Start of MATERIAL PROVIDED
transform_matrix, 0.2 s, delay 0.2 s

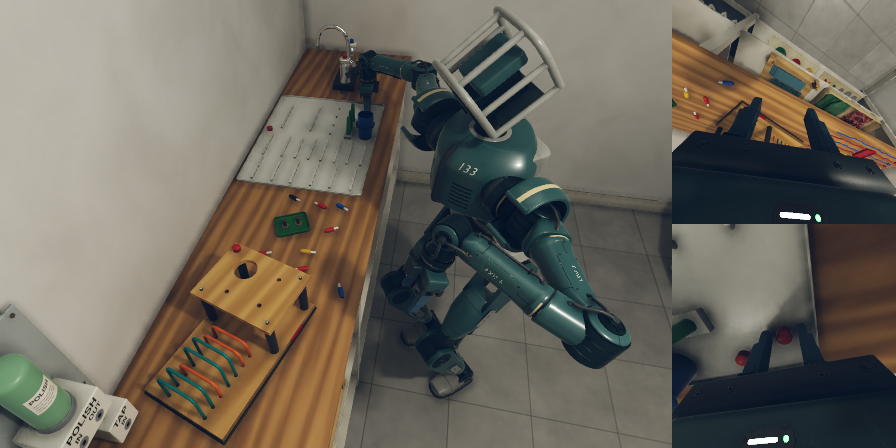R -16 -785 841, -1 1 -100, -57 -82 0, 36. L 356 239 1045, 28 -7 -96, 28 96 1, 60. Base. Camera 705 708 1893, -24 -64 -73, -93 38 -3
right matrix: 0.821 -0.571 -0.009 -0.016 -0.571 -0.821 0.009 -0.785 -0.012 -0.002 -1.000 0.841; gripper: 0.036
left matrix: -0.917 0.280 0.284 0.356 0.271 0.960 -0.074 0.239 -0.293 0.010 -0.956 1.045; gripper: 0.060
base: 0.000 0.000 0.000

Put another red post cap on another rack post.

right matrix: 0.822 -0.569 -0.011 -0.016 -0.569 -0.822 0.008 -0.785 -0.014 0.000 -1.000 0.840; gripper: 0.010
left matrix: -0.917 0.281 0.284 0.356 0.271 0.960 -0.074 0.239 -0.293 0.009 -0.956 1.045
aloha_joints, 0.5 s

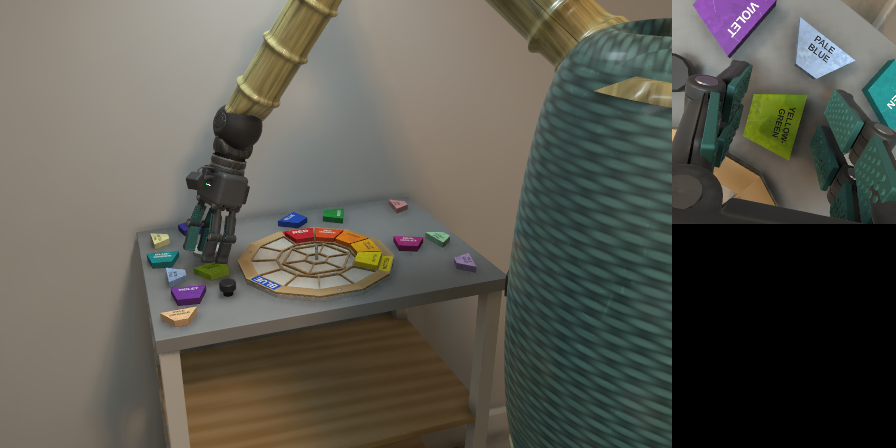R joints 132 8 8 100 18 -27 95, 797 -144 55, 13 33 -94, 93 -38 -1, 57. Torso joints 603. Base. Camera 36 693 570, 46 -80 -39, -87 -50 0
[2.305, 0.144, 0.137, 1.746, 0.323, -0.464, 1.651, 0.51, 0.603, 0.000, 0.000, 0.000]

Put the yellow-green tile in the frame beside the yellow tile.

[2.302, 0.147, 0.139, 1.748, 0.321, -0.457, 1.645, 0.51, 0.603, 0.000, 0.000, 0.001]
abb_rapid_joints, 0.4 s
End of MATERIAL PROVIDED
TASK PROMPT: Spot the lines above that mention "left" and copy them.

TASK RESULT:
left matrix: -0.917 0.280 0.284 0.356 0.271 0.960 -0.074 0.239 -0.293 0.010 -0.956 1.045; gripper: 0.060
left matrix: -0.917 0.281 0.284 0.356 0.271 0.960 -0.074 0.239 -0.293 0.009 -0.956 1.045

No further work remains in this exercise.